Well-known Athlone landmark to be moved again

One of Athlone’s most viewed pieces of public art is to be relocated to a more prominent position, it was revealed this week.

The abstract monument entitled ‘Children of Lir’ - the four-pronged sculpture which has overlooked the Kilmartin roundabout on the old Dublin Road was removed this week to be renovated and re-painted before being repositioned in the centre of the roundabout.

This is the second move for the 23-year-old monument, which had previously occupied a spot on the slip road off the N6 Roscommon Road.

“A plan was agreed between the town council and the Tidy Towns committee for the sculpture to be the centerpiece of the roundabout. It was originally placed in 1991 by Westmeath County Council, and it’s felt it should be in a more prominent place,” confirmed town clerk Pat Keating.
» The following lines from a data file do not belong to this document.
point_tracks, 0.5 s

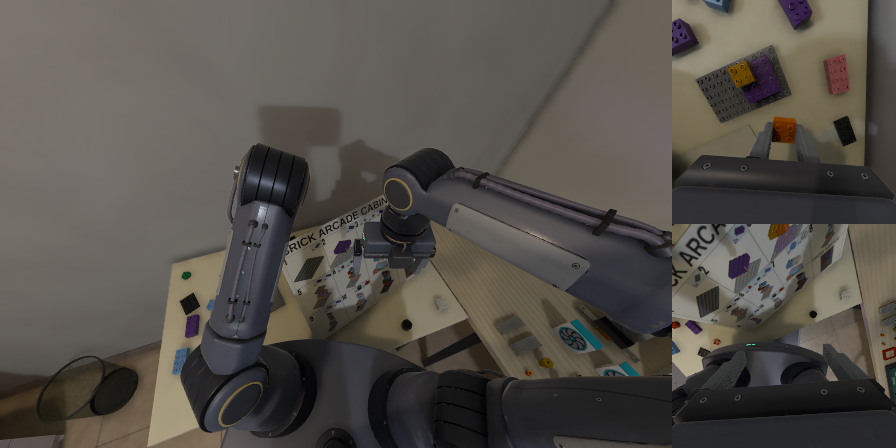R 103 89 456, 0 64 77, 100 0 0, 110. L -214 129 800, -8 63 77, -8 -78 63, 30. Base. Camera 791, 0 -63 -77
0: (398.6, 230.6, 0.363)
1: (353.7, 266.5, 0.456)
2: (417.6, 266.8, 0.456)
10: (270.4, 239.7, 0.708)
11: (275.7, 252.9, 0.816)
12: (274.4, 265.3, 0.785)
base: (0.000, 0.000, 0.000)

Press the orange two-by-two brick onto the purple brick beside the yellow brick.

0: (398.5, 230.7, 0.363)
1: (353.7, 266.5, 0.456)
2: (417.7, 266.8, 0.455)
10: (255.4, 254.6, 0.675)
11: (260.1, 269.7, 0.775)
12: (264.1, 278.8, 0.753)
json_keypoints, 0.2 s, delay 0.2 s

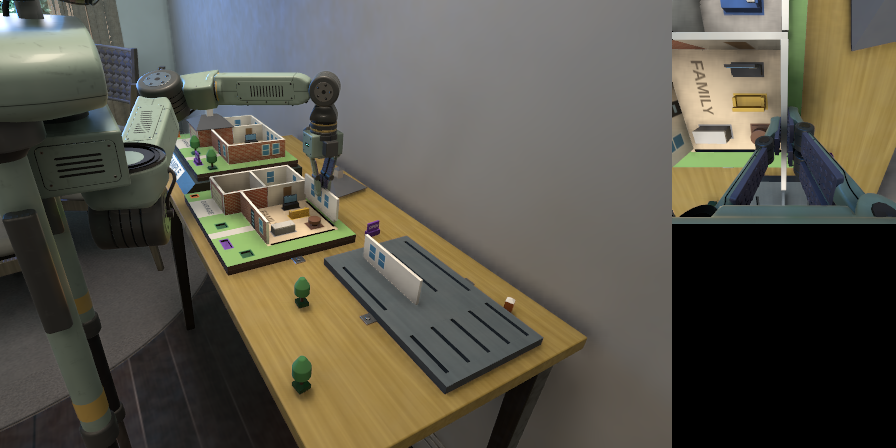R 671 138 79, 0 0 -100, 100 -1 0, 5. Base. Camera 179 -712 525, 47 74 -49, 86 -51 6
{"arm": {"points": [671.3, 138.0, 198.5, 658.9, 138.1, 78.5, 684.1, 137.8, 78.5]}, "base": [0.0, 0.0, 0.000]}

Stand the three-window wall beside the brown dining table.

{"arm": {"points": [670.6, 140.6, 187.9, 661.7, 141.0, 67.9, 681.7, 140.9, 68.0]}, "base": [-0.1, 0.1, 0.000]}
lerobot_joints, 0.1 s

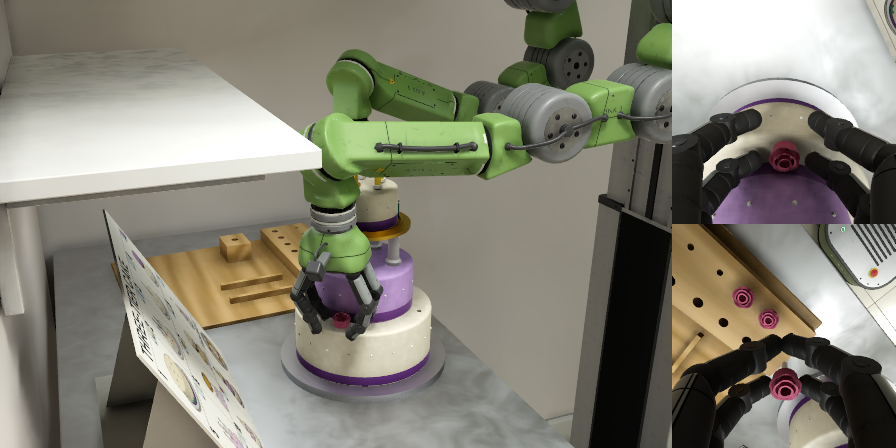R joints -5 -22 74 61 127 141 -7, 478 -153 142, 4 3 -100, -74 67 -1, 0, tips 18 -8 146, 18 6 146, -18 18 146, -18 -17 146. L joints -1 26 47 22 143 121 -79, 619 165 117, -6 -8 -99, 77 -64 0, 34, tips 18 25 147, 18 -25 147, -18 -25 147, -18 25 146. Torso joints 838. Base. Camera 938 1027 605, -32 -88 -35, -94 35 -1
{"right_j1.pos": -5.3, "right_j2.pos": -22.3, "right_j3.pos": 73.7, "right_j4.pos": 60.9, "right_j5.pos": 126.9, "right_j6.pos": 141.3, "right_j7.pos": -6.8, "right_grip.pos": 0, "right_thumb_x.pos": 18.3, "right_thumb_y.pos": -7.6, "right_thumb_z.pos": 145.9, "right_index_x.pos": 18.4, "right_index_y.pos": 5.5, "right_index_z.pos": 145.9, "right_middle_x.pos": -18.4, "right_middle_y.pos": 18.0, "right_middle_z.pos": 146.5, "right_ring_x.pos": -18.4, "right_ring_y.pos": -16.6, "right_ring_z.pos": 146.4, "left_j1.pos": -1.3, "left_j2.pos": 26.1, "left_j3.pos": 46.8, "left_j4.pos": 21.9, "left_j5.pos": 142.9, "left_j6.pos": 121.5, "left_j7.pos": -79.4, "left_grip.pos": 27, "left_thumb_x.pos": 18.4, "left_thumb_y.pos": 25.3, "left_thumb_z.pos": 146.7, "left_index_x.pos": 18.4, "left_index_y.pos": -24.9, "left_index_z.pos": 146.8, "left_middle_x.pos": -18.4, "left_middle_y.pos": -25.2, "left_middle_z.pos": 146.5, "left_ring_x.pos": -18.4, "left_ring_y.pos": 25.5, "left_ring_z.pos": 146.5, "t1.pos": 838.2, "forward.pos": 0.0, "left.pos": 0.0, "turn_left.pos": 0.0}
‘It’ll be more attractive there. If you’ve ever seen French roundabouts on holiday, they have some very attractive monuments, and this move is putting a marker down that the town values culture and art,” he added.

A contractor broke the Richard Enda King piece out of its concrete plinth on Monday, March 10, and though a return date has not yet been similarly cast in stone, Mr Keating said: “It’ll be back very quickly”. No cost for the move was given either.

Gerry Johnson, a spokesman for the Athlone Tidy Towns committee told the Advertiser that: “We made an approach to the town council with the idea to re-locate the monument to the centre of the roundabout, and give it a more central focus. Its previous location hadn’t much effect, and it was looking a bit scummy”.

An inscription by the artist on the piece reads: “This steel sculpture depicts in abstract form one of the most lyrical legends in Irish mythology. It symbolises the transformation of the four children of Lir into swans. Forbidden to land on shore, they suffered the hardships of wild turbulent seas and storms for 9,000 years and yet remained together as a cohesive family. This sculpture evokes their elegiac spirit”.

Richard Enda King died in 1995 aged 52, four years after the completion of this sculpture.